The pace of delivery is critical. Too slow and the change becomes siloed, creating only pockets of embedded, successful change. So, all executives should be engaged in programs and a structured learning-journey within the first six months of roll-out. The learning journey needs to be an average of 15-18 months with options to vary the interventions with individual and group needs. For example, some executives may need to engage in Action Sets or receive extra training-sessions to catch up.

Significant behavioral change in people may take anywhere from a few minutes to about 18 months.

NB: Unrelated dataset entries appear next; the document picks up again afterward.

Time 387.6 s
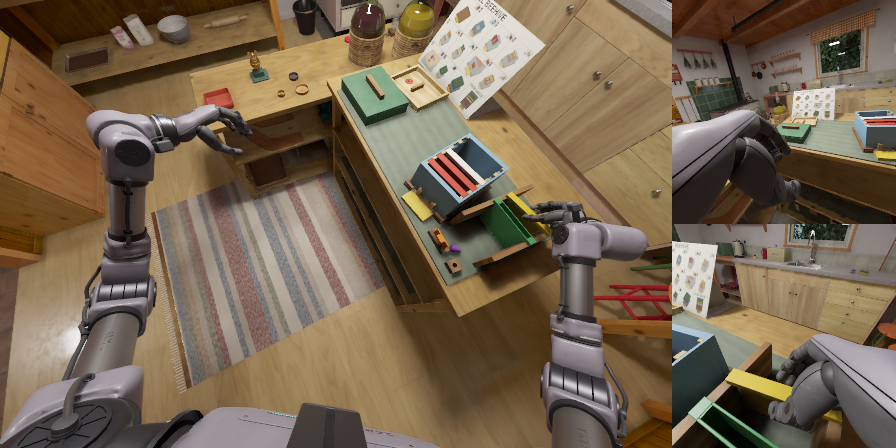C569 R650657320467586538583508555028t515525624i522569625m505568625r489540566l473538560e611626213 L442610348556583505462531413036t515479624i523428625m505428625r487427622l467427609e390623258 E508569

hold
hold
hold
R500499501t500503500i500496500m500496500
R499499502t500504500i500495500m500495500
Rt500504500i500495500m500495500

This variable time-period is due to[3] individual ‘preparedness for change’ and the personal (largely emotional) demands that required-change can create. Preparedness for change may also be context-specific; an individual may be ready to change-up certain relational behaviors, but not yet ready to accept and work on feedback, for example. All we can do is give them support mechanisms: time and support to encourage them to try and change. It is a given that some people will leave the organization because they remain inflexible. In the longer-term, retention statistics will prove that the well-organization is working.

Benefits

Organizational performance is not driven only by numbers. Human factors are key. While many organizations fail to tie-in both aspects of corporate performance, those that do, get both the rewards of success AND happy staff. Fixing both sides of the coin creates a more robust business that keeps and nurtures its talent.

How Else Can We Encourage the Healthy Organization?

Think about services and structures that relieve staff of some of their life-pressures. Depending on the size of your work-force, these might include some of the following:

  • Head & shoulder massaging service
  • Laundry service
  • Family Canteen
  • Child-care
  • Flexible working around a core-time
  • Work-share
  • Pet policy (for example, bring your dog if colleagues do not object)
  • Personal-life break-out periods (for example: 08:00-08:30 free time and calls to deal with domestic issues).

End Note

We can create healthy organizations that perform. Most people in HR are limited to sticking-plasters when it is blood-transfusions that are needed! HR craves to make a difference. Senior Management, take note and use the HR talent you have; create a well and better-performing organization.

[1] The senior team all need to be shifting towards the ‘desired work-culture made obvious by the behaviors and performance of the top team and down.
[2] Contact the author for more.
[3] Preparedness for change’ is a psychological measurand.